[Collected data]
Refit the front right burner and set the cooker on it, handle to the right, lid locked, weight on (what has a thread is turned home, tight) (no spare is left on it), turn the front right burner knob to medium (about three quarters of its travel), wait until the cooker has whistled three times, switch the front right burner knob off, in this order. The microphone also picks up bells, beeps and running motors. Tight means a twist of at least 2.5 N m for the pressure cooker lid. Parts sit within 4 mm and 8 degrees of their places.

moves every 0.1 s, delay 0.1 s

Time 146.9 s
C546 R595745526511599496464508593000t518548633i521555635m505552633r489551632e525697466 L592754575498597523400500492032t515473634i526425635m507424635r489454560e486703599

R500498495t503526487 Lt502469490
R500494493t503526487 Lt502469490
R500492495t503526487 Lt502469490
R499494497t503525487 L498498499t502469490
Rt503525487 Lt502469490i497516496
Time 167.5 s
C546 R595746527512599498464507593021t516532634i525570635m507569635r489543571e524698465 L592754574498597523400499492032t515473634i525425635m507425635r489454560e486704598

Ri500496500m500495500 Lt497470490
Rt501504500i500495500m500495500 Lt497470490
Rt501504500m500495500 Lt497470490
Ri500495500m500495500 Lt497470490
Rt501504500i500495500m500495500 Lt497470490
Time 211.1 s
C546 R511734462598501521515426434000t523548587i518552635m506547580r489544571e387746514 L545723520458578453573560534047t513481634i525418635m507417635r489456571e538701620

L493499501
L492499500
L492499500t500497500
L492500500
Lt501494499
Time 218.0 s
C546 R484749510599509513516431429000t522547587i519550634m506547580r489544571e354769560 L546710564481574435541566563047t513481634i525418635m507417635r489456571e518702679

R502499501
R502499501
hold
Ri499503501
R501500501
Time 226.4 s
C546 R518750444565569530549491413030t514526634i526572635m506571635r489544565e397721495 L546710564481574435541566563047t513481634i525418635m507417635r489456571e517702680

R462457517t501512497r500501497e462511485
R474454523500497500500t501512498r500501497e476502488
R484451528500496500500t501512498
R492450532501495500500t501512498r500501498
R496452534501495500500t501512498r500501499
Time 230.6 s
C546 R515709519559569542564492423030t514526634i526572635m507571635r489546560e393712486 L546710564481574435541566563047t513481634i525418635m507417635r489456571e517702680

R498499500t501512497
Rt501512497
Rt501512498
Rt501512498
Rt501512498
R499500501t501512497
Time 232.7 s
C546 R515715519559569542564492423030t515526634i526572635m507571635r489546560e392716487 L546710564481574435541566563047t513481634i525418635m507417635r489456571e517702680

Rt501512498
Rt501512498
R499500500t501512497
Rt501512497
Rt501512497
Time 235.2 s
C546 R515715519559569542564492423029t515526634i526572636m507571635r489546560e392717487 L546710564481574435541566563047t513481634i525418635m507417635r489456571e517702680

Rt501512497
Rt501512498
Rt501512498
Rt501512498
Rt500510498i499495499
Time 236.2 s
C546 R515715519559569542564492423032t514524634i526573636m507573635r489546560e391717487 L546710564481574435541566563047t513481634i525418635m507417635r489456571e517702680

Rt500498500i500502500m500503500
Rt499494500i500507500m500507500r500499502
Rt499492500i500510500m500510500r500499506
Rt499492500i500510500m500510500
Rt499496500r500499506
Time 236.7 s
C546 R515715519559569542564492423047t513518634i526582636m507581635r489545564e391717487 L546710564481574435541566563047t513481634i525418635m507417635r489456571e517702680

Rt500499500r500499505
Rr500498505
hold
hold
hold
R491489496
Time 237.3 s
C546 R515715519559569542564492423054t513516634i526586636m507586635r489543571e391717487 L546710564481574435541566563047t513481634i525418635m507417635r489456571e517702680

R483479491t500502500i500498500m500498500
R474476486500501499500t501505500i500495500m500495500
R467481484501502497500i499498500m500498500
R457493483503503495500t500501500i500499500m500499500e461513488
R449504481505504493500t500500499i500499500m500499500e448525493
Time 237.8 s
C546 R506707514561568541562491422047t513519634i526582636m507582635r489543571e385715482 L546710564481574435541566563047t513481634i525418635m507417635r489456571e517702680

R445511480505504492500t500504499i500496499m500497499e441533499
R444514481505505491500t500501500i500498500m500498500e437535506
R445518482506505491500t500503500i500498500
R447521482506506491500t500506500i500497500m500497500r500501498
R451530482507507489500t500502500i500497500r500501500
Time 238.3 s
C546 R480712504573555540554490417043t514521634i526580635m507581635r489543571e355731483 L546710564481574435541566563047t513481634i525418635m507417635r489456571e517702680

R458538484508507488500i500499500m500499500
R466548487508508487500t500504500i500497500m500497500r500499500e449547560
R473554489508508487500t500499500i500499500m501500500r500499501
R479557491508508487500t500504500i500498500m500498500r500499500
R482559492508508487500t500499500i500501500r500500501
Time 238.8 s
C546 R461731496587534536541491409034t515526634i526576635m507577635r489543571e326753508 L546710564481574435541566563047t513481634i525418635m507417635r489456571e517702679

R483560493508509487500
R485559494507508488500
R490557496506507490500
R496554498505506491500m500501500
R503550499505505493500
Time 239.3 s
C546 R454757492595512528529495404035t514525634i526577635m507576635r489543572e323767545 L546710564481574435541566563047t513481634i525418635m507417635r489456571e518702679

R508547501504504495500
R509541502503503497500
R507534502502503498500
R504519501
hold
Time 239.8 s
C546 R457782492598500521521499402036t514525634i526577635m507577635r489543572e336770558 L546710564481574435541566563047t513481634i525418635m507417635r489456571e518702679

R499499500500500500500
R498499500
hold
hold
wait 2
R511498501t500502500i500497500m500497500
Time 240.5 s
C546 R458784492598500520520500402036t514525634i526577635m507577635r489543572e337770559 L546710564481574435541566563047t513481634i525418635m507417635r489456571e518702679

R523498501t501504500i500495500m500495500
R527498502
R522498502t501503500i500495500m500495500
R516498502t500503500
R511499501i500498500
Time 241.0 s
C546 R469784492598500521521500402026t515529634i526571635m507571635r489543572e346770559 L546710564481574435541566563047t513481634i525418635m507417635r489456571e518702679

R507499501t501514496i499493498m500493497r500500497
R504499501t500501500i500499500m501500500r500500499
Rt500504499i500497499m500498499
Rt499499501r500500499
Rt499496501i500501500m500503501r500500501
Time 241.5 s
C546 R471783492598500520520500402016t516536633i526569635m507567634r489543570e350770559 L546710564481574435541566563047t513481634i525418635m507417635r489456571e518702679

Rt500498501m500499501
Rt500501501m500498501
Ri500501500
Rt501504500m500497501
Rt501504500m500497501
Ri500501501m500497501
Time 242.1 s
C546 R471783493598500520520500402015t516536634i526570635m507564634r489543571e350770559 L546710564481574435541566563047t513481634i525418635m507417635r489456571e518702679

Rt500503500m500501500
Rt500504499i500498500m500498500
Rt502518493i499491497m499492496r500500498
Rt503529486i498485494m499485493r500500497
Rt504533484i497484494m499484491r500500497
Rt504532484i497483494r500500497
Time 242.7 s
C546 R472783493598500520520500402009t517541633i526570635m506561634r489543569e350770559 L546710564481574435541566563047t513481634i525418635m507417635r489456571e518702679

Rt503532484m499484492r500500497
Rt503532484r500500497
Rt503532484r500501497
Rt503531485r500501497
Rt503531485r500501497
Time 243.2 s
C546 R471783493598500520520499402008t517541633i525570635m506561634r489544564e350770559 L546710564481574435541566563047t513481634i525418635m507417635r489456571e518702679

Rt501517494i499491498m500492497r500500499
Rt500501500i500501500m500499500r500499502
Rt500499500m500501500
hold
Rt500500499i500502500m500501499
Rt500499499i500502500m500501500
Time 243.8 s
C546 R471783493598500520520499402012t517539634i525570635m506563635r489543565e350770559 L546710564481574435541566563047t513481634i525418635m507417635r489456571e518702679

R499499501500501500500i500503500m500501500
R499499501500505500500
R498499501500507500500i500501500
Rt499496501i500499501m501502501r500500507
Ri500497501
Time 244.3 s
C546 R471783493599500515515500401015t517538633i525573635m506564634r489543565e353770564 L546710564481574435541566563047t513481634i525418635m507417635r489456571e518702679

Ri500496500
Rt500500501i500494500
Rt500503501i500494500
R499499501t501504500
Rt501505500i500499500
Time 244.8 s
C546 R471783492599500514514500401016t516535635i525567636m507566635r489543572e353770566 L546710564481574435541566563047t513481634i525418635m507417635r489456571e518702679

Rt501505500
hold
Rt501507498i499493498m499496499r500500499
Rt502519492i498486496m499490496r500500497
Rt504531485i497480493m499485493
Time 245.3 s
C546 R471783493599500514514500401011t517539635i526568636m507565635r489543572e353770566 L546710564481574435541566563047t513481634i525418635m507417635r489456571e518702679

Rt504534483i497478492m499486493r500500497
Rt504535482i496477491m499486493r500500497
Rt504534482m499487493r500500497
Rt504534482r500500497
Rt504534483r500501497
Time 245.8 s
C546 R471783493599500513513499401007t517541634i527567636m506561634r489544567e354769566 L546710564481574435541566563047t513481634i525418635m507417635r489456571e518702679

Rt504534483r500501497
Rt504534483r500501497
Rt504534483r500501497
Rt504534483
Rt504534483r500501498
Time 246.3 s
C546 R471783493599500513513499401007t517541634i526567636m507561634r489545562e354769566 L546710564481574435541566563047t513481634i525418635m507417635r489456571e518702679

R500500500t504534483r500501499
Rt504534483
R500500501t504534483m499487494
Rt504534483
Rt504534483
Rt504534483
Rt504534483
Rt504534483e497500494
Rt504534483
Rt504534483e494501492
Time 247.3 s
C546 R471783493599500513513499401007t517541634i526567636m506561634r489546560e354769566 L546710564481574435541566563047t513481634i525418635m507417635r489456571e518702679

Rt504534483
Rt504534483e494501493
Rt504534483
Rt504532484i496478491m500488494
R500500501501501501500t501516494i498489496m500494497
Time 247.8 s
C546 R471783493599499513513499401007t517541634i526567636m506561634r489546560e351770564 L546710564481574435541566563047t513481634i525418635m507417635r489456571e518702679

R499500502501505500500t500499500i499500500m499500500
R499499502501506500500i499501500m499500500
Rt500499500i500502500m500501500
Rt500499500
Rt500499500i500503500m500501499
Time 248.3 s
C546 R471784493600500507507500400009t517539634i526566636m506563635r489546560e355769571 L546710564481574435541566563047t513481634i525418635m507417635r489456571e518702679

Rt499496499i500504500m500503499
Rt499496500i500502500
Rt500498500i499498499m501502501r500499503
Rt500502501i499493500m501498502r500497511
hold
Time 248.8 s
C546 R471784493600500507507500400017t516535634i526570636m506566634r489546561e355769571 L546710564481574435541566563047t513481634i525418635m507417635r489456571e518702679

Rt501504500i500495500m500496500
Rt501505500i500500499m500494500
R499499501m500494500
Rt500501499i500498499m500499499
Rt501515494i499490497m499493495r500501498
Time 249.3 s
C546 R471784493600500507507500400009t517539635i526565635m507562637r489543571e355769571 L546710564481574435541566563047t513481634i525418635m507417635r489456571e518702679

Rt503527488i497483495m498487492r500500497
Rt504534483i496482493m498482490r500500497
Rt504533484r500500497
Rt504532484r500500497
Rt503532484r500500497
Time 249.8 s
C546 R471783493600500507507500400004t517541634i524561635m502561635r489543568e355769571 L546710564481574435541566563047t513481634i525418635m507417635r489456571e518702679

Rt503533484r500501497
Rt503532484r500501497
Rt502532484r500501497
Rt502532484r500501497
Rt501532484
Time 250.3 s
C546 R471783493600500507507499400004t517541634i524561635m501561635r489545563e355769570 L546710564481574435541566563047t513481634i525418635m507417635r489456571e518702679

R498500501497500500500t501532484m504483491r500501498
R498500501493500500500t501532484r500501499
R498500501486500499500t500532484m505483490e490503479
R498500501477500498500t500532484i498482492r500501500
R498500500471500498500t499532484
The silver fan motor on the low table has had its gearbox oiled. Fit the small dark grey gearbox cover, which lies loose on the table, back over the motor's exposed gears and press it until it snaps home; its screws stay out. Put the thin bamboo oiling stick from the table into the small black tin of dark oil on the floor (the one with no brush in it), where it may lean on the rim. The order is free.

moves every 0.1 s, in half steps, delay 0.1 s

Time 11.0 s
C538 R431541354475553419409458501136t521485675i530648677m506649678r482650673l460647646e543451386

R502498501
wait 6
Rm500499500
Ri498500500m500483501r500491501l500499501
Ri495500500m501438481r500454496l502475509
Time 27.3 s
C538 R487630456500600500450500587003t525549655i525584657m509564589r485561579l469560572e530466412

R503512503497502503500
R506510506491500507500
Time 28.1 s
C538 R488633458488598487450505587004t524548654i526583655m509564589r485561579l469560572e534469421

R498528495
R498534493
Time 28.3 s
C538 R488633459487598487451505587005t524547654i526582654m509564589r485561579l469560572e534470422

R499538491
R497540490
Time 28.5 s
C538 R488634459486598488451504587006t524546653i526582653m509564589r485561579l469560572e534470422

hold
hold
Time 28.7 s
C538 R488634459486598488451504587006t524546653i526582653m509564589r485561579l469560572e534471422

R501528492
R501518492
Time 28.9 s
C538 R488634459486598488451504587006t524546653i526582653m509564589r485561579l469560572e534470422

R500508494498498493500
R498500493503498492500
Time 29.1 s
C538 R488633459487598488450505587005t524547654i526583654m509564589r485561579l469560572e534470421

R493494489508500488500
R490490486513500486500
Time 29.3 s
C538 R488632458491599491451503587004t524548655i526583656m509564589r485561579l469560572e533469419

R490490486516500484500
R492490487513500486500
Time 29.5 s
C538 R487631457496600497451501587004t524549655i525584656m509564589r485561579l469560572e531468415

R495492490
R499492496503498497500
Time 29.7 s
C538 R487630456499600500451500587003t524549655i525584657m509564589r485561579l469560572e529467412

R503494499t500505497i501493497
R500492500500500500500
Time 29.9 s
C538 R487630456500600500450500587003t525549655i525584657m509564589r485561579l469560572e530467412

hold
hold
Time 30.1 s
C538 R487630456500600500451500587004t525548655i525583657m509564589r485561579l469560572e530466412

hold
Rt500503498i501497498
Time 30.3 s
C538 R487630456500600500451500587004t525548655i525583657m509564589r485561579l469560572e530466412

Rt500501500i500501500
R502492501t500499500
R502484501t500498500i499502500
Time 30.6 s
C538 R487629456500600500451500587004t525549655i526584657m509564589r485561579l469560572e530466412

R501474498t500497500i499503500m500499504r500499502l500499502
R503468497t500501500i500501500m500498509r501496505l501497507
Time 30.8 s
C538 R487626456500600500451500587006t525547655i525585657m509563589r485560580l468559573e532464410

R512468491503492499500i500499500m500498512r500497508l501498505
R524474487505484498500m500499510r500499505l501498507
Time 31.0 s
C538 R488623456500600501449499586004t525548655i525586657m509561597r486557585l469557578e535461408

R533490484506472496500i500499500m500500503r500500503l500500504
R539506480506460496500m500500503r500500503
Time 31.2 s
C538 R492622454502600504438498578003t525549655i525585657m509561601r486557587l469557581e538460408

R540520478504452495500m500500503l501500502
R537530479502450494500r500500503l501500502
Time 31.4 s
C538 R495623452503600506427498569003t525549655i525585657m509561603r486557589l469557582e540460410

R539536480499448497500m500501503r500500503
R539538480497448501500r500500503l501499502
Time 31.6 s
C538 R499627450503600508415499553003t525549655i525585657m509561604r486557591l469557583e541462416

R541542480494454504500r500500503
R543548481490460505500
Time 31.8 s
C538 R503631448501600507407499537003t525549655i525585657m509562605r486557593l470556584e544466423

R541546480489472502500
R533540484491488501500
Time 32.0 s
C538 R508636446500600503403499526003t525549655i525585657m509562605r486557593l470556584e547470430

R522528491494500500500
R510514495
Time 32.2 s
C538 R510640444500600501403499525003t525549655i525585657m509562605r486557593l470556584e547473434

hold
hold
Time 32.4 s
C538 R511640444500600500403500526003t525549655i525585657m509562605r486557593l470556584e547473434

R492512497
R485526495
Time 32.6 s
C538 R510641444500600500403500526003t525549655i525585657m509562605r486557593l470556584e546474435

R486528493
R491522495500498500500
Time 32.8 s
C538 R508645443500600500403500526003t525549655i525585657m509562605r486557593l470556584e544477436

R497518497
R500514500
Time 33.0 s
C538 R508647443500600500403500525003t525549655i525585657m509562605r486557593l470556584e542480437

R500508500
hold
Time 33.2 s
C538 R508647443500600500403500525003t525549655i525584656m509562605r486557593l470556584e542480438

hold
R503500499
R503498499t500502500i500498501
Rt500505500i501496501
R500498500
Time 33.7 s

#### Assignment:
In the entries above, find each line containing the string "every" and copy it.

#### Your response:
moves every 0.1 s, delay 0.1 s
moves every 0.1 s, in half steps, delay 0.1 s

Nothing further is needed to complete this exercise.